Once the questioning was finishes all of the panel members were beaming back at us as we were asked to leave whilst they had a chat with our social worker. We then went back to the room we started in. Sam & I instantly hugged and were elated at how well it went. We both thought we answered all the questions in full and that the panel responded to us well. We only waited a couple of minutes before our social worker came back in to tell us we did really well and how proud they were of us. Normally you would wait a little while for the panel to confer then the chair and vice chair come in to give the panels recommendations. In this case we only waited about a minute before they came back in to tell us that all panel members had voted for us to be approved as adopters. I can’t begin to describe how it felt to be told after all this time that we did it, that we’ve been approved and that we are going to be parents. The chair of the panel then lists off the reason why you’ve been approved but honestly I can’t remember much I was too busy thinking about how I’m going to be a dad!

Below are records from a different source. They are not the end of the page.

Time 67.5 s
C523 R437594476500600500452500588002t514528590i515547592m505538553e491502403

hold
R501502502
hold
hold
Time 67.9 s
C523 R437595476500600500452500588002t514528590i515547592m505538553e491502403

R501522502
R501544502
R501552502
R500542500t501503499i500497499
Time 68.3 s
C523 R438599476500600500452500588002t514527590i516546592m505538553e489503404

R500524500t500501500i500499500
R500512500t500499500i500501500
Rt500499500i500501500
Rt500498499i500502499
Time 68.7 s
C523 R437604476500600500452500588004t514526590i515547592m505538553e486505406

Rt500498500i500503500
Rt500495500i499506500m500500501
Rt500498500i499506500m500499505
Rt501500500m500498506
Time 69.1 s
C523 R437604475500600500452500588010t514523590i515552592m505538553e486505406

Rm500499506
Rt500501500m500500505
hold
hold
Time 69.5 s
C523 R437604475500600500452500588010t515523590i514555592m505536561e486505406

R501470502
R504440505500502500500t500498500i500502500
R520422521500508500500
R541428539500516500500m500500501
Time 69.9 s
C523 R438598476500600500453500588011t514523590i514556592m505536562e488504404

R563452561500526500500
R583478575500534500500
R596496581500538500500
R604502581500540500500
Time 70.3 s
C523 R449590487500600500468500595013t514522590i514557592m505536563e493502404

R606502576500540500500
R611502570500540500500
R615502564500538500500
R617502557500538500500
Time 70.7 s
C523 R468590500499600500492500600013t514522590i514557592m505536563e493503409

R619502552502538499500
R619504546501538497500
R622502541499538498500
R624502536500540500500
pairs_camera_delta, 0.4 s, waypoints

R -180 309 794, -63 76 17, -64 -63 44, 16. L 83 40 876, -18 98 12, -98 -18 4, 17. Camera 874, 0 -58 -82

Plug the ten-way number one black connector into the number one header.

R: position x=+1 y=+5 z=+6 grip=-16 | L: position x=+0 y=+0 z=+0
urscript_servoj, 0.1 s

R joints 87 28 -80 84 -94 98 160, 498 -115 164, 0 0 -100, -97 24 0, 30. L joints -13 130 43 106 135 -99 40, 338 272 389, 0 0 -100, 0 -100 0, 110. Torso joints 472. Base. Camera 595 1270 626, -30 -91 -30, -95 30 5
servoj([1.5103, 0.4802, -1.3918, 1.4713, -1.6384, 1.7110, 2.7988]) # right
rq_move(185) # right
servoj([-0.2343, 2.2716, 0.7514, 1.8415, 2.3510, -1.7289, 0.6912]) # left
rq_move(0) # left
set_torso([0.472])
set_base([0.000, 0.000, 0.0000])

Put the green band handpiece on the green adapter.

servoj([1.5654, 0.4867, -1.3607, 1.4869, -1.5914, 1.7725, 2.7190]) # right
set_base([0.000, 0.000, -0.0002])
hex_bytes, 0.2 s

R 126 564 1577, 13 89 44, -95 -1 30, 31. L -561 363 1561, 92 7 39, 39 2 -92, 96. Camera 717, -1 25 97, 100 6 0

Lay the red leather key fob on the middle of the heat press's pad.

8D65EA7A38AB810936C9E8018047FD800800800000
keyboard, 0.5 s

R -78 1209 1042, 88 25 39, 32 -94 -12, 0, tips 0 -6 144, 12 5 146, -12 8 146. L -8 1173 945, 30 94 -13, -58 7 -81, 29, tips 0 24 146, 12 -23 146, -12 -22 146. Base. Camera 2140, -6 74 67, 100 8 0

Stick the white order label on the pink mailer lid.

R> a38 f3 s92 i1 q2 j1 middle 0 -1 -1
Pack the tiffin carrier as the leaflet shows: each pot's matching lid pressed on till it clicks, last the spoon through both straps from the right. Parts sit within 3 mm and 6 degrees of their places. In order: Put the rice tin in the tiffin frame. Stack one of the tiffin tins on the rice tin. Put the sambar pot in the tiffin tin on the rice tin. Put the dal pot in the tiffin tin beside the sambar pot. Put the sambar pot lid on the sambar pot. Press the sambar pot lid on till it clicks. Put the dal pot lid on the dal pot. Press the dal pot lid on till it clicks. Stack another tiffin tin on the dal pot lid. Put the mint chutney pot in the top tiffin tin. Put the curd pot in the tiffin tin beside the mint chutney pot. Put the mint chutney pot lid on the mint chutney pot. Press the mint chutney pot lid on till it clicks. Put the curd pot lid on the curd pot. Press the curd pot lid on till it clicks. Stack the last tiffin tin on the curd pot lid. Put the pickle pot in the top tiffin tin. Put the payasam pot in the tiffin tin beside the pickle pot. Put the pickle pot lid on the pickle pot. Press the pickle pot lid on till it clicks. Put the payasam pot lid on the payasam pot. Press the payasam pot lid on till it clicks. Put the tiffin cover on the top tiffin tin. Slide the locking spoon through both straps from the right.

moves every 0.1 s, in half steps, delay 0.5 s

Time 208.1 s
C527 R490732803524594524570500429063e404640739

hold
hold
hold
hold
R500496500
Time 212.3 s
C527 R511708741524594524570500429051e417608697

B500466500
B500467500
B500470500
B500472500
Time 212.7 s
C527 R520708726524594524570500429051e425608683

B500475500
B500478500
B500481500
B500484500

We went out to celebrate with some cocktails, although not too many as it was before 12 on a school night when our social worker called to let us know that panel were so pleased with us and that she would call us next week once we have the official decision. After the panel its then down to the ADM (agency decision maker) to make the finale to decision. This happens a week after panel and thankfully last Wednesday we got the call to let us know we have been officially approved and that our social worker will be in touch when they have the perfect match for us. It’s all been al ittle surreal, but incredibly relieving to know we will be dads its just a case of when our perfect match is found for us.